Social media use contributing to poor mental health in Indonesia, research finds
Social media use is contributing to poor mental health in Indonesia, research presented in a paper by Sujarwoto Sujarwoto, Gindo Tampubolon and Adi Cilik Pierewan has found.
The paper examines the specific effect of social media on mental health in the developing country.
It found that social media had a detrimental effect on mental health – as has been documented globally.
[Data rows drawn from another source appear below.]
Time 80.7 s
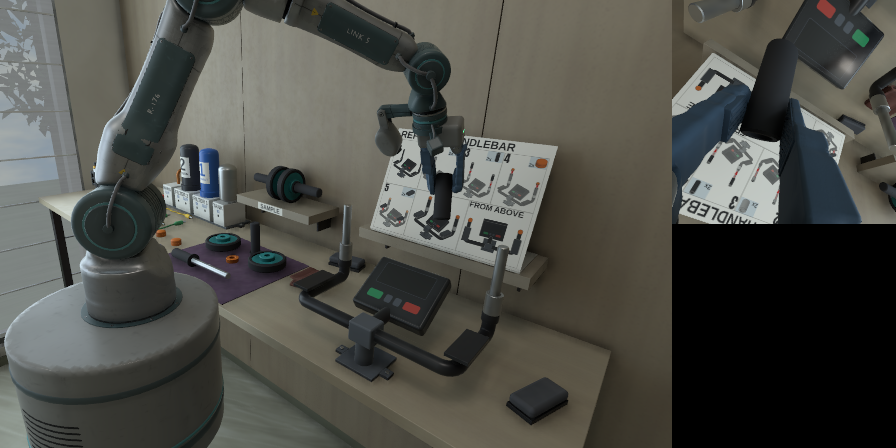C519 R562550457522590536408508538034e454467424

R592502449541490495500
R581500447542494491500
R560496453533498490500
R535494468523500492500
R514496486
But the authors noted specifics to developing countries such as Indonesia.
Researchers said that the country’s high levels of inequality are highlighted on social media leading to envy and resentment at seeing happy, positive social media images of how others live.
Inequality in Indonesia has been rising fast since 2000 and the country has the third-fastest-growing economy among the G20 economies.
It has a rising consumer class which contrasts starkly against those with less education or unable to get employment.
Indonesia's transition to democracy has also played out on social media with negative results.
A cacophony of news about government failures, corruption, crime, conflicts and poverty is amplified on social media on a daily basis – providing little escape for the country’s citizens.
The study looked specifically at Facebook, Twitter and chat, and analysed 22,423 individuals across nearly 300 districts of the country.
Social media is incredibly popular in Indonesia; Facebook reported a total of 54 million individual users in Indonesia, making it the fourth largest Facebook-using country in the world, while Twitter reported 22 million Indonesian users, putting the country in fifth place worldwide.
Twitter also reported that Indonesian users publish a total of 385 ‘Tweets’ per second on average.
Meanwhile, mental disorders are becoming a major burden in the country.
Based on the latest Indonesia Basic Health Research survey 2018, the prevalence of individuals with mental disorders in the country is an estimated 11.8 million people.
Global Development Institute researcher Gindo Tampubolon said: “It’s a strong reminder that these technologies can have a downside.
"We would like to see public health officials think creatively about how we can encourage citizens to take a break from social media or be aware of the negative consequences it can have on mental health.”
The authors call for public health interventions and policies advocating wise use of online social media to prevent increased mental illness driven by excessive social media use in Indonesia.